Do not use deprecated NAMEID_EMAIL_ADDRESS as default for SAML2 logout

[jdede]

For SAML 2.0 logout, the "NAMEID_EMAIL_ADDRESS" (urn:oasis:names:tc:SAML:1.1:nameid-format:emailAddress) is used as the default value. As the value is set, it can not be overwritten in the onelogin framework for example by setting something like

SAML2_ONELOGIN_OVERRIDES: '{"sp":{"NameIDFormat":"urn:oasis:names:tc:SAML:2.0:nameid-format:persistent"}}'

Further, the urn:oasis:names:tc:SAML:1.1:nameid-format:emailAddress is outdated by IDMs like shibboleth.

By removing this line, the default settings of the underlying framework are being used and users can adapt the value according to their needs by using the overrides.

[ssddanbrown]

Thanks for the PR @jdede.

Do not use deprecated NAMEID_EMAIL_ADDRESS as default for SAML2 logout

Do you have any relatively official guidance as to how that's been deprecated?

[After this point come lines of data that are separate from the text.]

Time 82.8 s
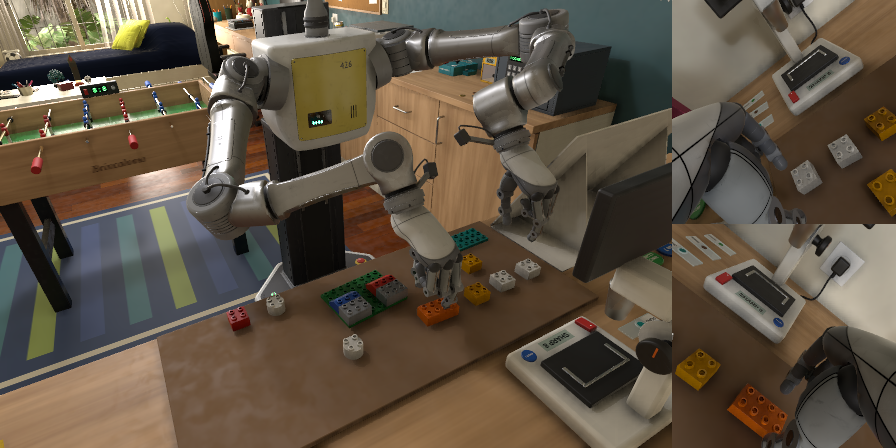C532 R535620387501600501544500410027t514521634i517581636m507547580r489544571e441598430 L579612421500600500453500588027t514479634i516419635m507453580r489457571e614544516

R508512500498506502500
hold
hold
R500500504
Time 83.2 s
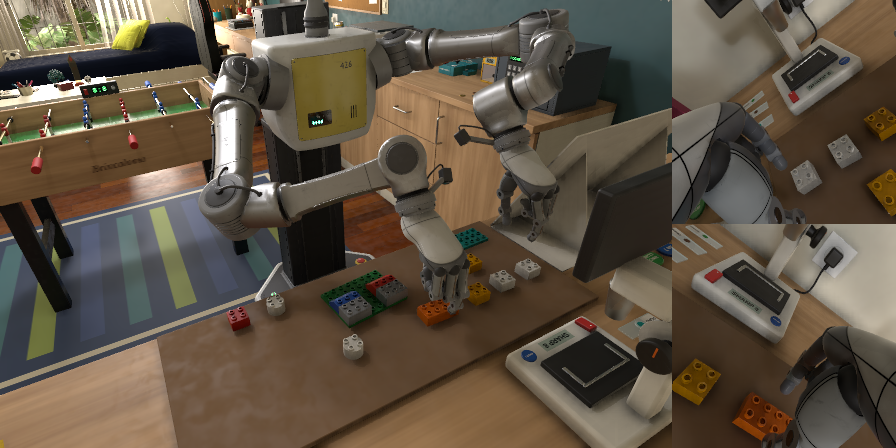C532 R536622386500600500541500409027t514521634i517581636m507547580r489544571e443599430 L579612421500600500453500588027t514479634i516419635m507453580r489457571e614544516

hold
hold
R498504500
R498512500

From searching I can't find any notice/spec defining that it's been deprecated at all.

I'm not keen on changing the defaults as per this PR, as I'm concerned this will cause breaking changes for existing users.
Plus there are a few other parts of the code which will need to change if we start expecting non-email based IDs, since our logic does expect it to be the email address.

Generally I don't think it'd be worth supporting variation here unless there's a wider proven need, and at the moment it seems like this is a need based on the defaults of one auth provide, which can support NAMEID_EMAIL_ADDRESS with a little configuration as far as I can tell?